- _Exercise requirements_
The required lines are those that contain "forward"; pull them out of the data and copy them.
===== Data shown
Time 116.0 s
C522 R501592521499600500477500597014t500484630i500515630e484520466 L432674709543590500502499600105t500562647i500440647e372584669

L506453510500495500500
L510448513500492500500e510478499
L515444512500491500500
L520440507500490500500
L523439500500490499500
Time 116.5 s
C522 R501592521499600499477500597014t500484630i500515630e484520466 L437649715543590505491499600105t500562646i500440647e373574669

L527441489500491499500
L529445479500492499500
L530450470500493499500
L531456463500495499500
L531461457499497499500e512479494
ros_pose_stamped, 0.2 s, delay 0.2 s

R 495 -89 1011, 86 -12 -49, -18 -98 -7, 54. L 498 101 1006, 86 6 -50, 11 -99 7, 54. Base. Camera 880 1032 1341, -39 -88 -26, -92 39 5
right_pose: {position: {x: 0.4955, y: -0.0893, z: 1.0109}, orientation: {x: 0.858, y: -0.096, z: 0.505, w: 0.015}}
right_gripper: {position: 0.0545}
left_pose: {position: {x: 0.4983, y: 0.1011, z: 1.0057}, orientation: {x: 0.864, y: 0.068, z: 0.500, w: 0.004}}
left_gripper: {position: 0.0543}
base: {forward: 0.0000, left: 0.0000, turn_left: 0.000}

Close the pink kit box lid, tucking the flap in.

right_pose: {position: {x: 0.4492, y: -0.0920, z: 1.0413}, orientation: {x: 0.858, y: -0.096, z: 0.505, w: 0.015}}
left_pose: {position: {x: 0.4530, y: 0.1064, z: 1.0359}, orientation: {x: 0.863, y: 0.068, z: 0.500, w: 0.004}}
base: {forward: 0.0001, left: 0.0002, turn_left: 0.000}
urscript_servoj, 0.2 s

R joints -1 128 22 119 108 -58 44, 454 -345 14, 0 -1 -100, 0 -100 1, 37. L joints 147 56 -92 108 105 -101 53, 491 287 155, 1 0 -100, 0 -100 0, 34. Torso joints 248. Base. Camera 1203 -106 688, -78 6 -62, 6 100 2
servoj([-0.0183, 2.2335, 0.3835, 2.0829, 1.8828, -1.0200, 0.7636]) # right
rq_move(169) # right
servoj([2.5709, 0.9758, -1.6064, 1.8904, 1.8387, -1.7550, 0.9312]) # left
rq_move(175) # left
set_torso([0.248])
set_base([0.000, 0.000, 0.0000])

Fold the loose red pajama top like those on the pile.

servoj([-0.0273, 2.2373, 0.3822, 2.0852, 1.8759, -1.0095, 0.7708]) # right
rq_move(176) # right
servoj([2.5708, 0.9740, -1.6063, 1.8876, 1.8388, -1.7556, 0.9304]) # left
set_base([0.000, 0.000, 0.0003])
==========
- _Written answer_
base: {forward: 0.0000, left: 0.0000, turn_left: 0.000}
base: {forward: 0.0001, left: 0.0002, turn_left: 0.000}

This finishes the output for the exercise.